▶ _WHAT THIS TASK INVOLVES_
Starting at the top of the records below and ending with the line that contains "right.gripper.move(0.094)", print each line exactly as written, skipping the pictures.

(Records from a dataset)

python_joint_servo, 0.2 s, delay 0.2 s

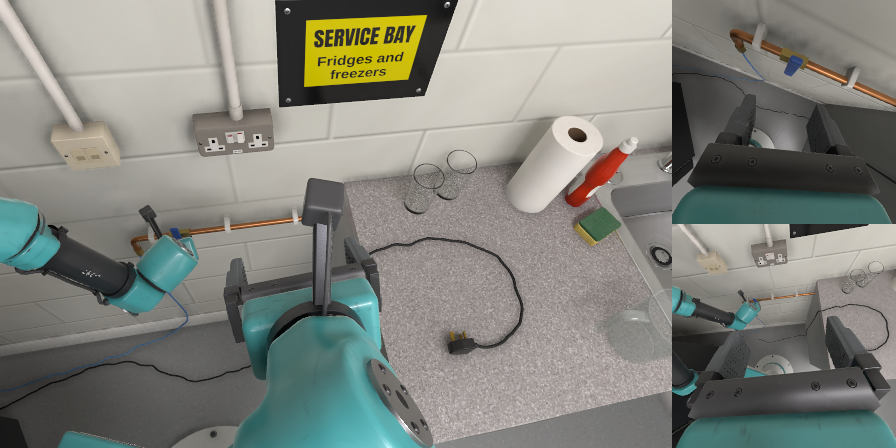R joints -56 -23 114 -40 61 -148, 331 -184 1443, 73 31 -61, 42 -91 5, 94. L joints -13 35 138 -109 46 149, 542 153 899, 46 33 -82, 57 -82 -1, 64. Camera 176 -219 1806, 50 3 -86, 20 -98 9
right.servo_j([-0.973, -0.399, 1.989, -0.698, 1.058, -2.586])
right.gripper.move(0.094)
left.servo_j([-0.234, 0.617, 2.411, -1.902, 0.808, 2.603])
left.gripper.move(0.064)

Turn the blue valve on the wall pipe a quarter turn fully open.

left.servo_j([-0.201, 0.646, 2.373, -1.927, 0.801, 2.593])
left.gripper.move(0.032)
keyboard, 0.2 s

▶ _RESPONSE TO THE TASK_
python_joint_servo, 0.2 s, delay 0.2 s

R joints -56 -23 114 -40 61 -148, 331 -184 1443, 73 31 -61, 42 -91 5, 94. L joints -13 35 138 -109 46 149, 542 153 899, 46 33 -82, 57 -82 -1, 64. Camera 176 -219 1806, 50 3 -86, 20 -98 9
right.servo_j([-0.973, -0.399, 1.989, -0.698, 1.058, -2.586])
right.gripper.move(0.094)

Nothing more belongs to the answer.